Arora et al. (Reference Arora, Li, Liang, Ma and Risteski2018) hypothesize that the global word embedding is a linear combination of its sense embeddings. They show that senses can be recovered through sparse coding. Mu et al. (Reference Mu, Bhat and Viswanath2017) show that senses and word embeddings are linearly related and sense sub-spaces tend to intersect along a line. Yaghoobzadeh et al. (Reference Yaghoobzadeh, Kann, Hazen, Agirre and Schütze2019) probe the aggregated word embeddings of polysemous words for semantic classes. They created a WIKI-PSE corpus, where word and semantic class pairs were annotated using Wikipedia anchor links, for example “apple” has two semantic classes: food and organization. A separate embedding for each semantic class was learned based on the WIKI-PSE corpus. They find that the linearly aggregated embeddings of polysemous words represent their semantic classes well. Our previous work (Hou et al. Reference Hou, Wang, He and Zhou2020) shows that linearly aggregated entity embeddings can improve the performance of entity linking. In this research, we use linear aggregations of contextualized representations from different layers of Transformer (Vaswani et al. Reference Vaswani, Shazeer, Parmar, Uszkoreit, Jones, Gomez, Kaiser and Polosukhin2017)-based encoders to learn less-anisotropic span embeddings.

4.1. What is anisotropy

Anisotropy means that the elements of vectorized representations are not uniformly distributed with respect to direction. Instead, they occupy a narrow cone in the vector space. Its opposite, isotropy, has both theoretical and empirical benefits, for example it allows for stronger “self-normalization” during training (Arora, Liang, and Ma, Reference Arora, Liang and Ma2017) and improves performance on downstream tasks (Mu et al., Reference Mu, Bhat and Viswanath2018).

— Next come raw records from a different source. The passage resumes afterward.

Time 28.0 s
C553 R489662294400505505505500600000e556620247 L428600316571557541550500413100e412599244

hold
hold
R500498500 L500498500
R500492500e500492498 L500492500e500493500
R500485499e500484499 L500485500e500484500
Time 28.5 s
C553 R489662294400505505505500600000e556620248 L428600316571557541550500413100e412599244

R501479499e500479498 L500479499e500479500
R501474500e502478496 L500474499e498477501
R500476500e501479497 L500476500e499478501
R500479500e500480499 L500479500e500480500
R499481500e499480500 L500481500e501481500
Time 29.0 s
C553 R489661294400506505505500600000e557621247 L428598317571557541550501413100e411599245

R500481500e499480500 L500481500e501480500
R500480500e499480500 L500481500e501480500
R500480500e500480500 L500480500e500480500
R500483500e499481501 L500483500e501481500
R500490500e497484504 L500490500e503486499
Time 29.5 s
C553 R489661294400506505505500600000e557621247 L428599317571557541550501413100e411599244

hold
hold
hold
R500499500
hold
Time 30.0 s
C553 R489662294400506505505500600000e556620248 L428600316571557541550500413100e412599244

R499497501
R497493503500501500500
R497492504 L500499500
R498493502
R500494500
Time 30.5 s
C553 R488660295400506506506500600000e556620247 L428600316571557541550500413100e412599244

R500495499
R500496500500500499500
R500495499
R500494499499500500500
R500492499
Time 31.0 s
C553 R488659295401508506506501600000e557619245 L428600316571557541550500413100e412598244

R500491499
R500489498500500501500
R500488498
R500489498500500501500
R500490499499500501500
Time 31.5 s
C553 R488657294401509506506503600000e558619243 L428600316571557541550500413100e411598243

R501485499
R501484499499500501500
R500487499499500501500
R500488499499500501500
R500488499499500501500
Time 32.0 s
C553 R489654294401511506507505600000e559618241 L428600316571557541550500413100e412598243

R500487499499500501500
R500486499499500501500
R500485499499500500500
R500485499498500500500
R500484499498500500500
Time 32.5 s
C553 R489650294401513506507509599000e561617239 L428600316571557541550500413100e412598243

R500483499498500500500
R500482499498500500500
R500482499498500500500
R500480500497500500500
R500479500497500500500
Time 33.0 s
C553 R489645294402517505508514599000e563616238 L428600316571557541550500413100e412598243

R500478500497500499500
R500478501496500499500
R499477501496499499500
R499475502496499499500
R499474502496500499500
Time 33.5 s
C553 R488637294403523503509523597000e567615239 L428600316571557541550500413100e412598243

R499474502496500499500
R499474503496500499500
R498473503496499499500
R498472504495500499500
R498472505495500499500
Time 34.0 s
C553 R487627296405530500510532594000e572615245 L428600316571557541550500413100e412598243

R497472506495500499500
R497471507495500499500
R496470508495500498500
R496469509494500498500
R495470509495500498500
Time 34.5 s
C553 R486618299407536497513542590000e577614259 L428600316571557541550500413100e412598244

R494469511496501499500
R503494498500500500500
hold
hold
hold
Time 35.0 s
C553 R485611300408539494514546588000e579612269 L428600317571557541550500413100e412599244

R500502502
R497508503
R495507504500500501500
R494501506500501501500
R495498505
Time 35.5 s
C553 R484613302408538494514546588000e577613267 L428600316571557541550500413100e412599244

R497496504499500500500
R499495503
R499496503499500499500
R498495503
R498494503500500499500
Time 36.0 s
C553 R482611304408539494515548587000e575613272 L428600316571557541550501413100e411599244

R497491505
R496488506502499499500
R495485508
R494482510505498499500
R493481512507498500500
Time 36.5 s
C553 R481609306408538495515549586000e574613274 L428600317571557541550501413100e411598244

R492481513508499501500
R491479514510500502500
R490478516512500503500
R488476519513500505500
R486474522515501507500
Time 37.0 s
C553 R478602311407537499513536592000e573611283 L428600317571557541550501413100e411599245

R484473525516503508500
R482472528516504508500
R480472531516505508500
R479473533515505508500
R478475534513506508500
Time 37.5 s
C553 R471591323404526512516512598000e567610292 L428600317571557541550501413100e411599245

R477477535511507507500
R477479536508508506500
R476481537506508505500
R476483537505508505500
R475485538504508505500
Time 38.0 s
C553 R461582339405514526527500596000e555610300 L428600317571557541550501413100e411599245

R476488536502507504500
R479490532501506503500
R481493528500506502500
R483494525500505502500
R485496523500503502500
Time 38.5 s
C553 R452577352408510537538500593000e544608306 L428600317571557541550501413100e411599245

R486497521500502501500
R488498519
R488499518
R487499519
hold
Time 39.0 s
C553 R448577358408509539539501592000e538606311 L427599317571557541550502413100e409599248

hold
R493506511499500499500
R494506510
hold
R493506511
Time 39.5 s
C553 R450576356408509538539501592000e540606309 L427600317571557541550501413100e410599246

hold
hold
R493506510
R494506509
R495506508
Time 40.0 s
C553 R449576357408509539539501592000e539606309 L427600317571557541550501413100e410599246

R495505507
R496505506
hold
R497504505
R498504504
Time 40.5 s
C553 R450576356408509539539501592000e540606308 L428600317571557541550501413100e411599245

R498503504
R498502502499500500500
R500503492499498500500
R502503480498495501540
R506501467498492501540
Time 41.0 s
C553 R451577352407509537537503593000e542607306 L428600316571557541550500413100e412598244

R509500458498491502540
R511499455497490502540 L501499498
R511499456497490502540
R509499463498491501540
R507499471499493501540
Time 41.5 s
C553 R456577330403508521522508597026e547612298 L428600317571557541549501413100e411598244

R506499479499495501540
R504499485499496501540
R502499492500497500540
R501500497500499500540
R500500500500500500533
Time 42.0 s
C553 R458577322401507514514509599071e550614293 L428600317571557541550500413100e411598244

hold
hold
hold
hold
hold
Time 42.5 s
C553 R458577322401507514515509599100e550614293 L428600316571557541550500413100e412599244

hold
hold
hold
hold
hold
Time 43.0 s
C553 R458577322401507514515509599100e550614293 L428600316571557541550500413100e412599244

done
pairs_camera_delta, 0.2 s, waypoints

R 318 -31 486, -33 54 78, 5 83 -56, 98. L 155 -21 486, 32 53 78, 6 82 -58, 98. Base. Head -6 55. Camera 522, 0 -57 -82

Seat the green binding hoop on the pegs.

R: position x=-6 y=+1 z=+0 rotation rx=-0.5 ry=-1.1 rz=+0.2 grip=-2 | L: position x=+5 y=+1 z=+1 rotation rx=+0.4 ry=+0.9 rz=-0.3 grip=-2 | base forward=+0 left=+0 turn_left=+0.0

4.2. Measure of anisotropy of span embeddings

For contextualized word representations, the degree of anisotropy is measured by the average cosine similarity between the representations of randomly sampled words from different contexts (Ethayarajh, Reference Ethayarajh2019). We adopt this to measure the anisotropy, $RandomSim(D)$ , of span embeddings in a document $D$ , as follows.

Let $D$ be a document that contains $m$ spans of entity mentions $\{s_1, s_2, \dots, s_m\}$ . Let $\textbf{g}_i$ be the span embedding of span $s_i$ . The random similarity between these spans is

(10) \begin{equation} RandomSim(D) = \frac{1}{m^2-m}\sum \limits _{i} \sum \limits _{j\neq i}cos\left(\textbf{g}_i, \textbf{g}_j\right) \end{equation}

where $cos$ denotes the cosine similarity.

4.3. HOI generates more anisotropic span embeddings

In this subsection, we prove and show that HOI makes the generated span embeddings more anisotropic. According to Equation (10), we need to prove that the HOI refined span embeddings $\textbf{g}_i^{n+1}, \textbf{g}_j^{n+1}$ at iteration $n+1$ are more similar than $\textbf{g}_i^{n}, \textbf{g}_j^{n}$ at iteration $n$ . Based on the definition $cos(\textbf{a}, \textbf{b})=\textbf{a}\cdot \textbf{b}/\|\textbf{a}\|\times \|\textbf{b}\|$ and the supposition that $\|\textbf{g}_i^{n+1}\|=\|\textbf{g}_i^n\|$ , we can say that $\textbf{g}_i^{n+1}, \textbf{g}_j^{n+1}$ are more similar than $\textbf{g}_i^{n}, \textbf{g}_j^{n}$ if $\textbf{g}_i^{n+1}\cdot \textbf{g}_j^{n+1} \gt \textbf{g}_i^{n}\cdot \textbf{g}_j^{n}$ .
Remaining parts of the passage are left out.